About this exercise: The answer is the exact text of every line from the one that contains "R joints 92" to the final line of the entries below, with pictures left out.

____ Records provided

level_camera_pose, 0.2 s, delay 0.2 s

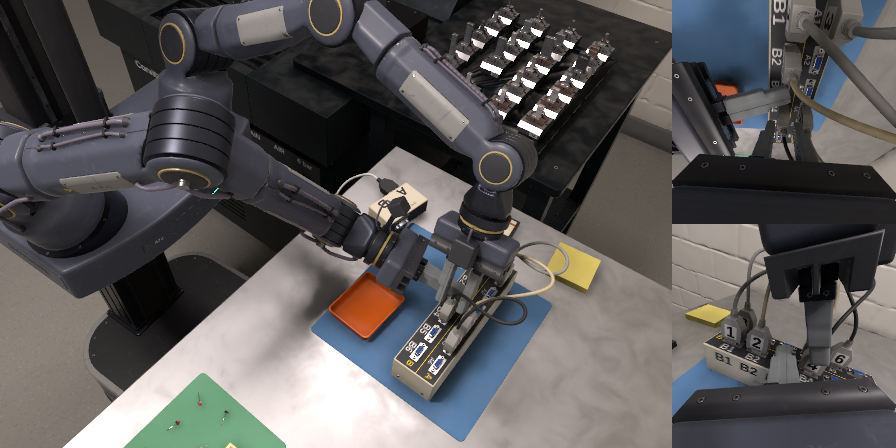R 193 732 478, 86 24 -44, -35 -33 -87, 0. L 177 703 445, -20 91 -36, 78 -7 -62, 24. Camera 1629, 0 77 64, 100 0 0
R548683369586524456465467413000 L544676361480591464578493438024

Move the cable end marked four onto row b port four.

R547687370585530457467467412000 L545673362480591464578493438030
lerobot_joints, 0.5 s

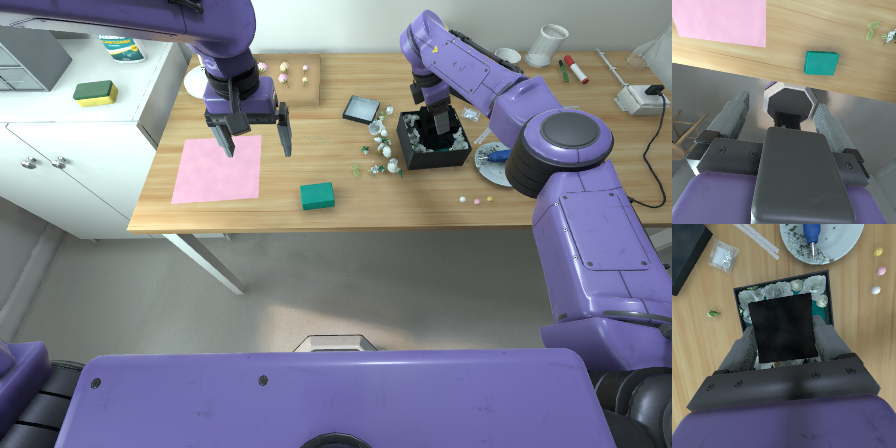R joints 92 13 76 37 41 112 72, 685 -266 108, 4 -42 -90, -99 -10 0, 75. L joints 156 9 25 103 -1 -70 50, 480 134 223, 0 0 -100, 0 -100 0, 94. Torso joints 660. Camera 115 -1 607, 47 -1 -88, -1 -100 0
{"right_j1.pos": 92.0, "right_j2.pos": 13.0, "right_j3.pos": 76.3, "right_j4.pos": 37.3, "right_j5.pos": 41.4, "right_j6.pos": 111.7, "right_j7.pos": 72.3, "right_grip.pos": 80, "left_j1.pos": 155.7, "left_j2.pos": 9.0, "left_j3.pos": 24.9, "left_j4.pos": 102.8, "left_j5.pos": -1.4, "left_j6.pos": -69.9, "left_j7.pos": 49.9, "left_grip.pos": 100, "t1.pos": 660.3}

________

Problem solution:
R joints 92 13 76 37 41 112 72, 685 -266 108, 4 -42 -90, -99 -10 0, 75. L joints 156 9 25 103 -1 -70 50, 480 134 223, 0 0 -100, 0 -100 0, 94. Torso joints 660. Camera 115 -1 607, 47 -1 -88, -1 -100 0
{"right_j1.pos": 92.0, "right_j2.pos": 13.0, "right_j3.pos": 76.3, "right_j4.pos": 37.3, "right_j5.pos": 41.4, "right_j6.pos": 111.7, "right_j7.pos": 72.3, "right_grip.pos": 80, "left_j1.pos": 155.7, "left_j2.pos": 9.0, "left_j3.pos": 24.9, "left_j4.pos": 102.8, "left_j5.pos": -1.4, "left_j6.pos": -69.9, "left_j7.pos": 49.9, "left_grip.pos": 100, "t1.pos": 660.3}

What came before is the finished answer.